Engineering News

Tuesday, 21 January 2020

Get to know your facilitator – Richard Robinson

Get to know your facilitator – Richard Robinson

Richard Robinson is a due diligence engineer and facilitates a range of workshops at EEA, most notably Engineering Due Diligence. Learn about his experience and challenges in due diligence.

Richard Robinson is a due diligence engineer and facilitates a range of workshops at Engineering Education Australia including:

He has degrees in engineering from Monash University and philosophy (HPS) from the University of Melbourne.

What is your current job title and function?

Formally, I am the Chairman and a Partner at R2A Due Diligence Engineers. We advise on how to demonstrate due diligence for technologically ‘high risk’ industries. This means we ensure that the management of the laws of nature aligns with the requirements of the laws of man, in that order.

We practice in accord with the Code of Ethics of Engineers, Australia.

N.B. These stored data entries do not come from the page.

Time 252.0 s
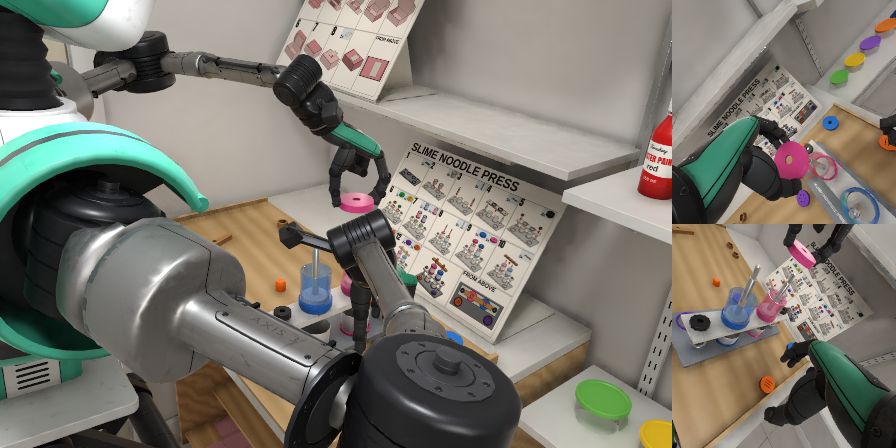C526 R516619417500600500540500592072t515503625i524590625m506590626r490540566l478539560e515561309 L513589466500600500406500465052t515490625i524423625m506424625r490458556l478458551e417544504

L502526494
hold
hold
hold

As consulting engineers, this means that the interests of our society and clients are paramount.

What inspired you to become an engineer?

Wanting to change things. But we have discovered the hard way that no matter how brilliant a technical solution is, if it does not align with societal obligations - laws and regulations, it would invariably fail. But if there is alignment (meaning the lawyers are standing with you) it is always a success.

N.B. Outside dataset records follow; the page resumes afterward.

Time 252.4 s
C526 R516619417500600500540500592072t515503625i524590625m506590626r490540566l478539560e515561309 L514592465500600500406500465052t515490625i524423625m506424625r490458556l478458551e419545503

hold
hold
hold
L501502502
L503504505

What do you enjoy most about your work?

Fixing problems and getting things to work as best as they can. By that I mean that we draw a thread between the requirements of the decision makers and those actually performing the tasks. Too often, there is this huge disconnect resulting in good things not getting done, and unnecessary bad things happening.

What projects are you currently working on?

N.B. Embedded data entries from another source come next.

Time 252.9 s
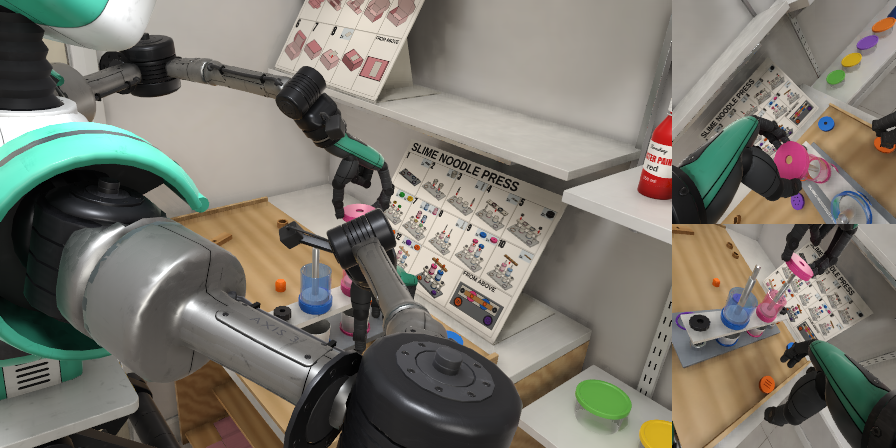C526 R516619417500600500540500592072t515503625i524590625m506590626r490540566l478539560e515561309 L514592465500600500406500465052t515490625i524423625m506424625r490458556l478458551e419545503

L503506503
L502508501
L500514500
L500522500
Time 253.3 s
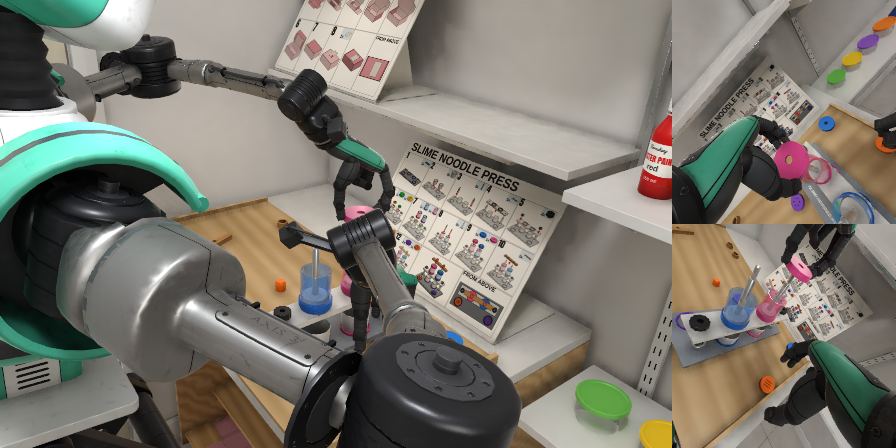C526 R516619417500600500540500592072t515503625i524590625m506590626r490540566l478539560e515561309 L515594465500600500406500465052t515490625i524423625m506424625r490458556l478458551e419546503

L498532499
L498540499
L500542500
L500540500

Marine pilotage matters in Hobart, Melbourne and Brisbane; Navy Clearance Divers equipment; low voltage signalling for RMS NSW, developing and trialling a water sector critical interdependencies analysis method for DELWP and facilitating a FOPs review for the CFA.

What is the most challenging project you have ever worked on?

Strangely, getting people to understand the nature of due diligence as a concept. Whilst it is a legal concept drawn from the principle of reciprocity, it does not just mean compliance. The objective is to understand the purpose of something, and to meet that need. Compliance is a secondary aspect. For a simple example: pool fencing is designed to prevent children drowning, not to satisfy a building surveyor, although this may be necessary to satisfy society that it has been done properly.

We find that too many people are just interested in compliance without any concern for what was trying to be achieved by the intent of the legislation or regulation. Mind you, poorly drafted legislation and regulation isn’t helping.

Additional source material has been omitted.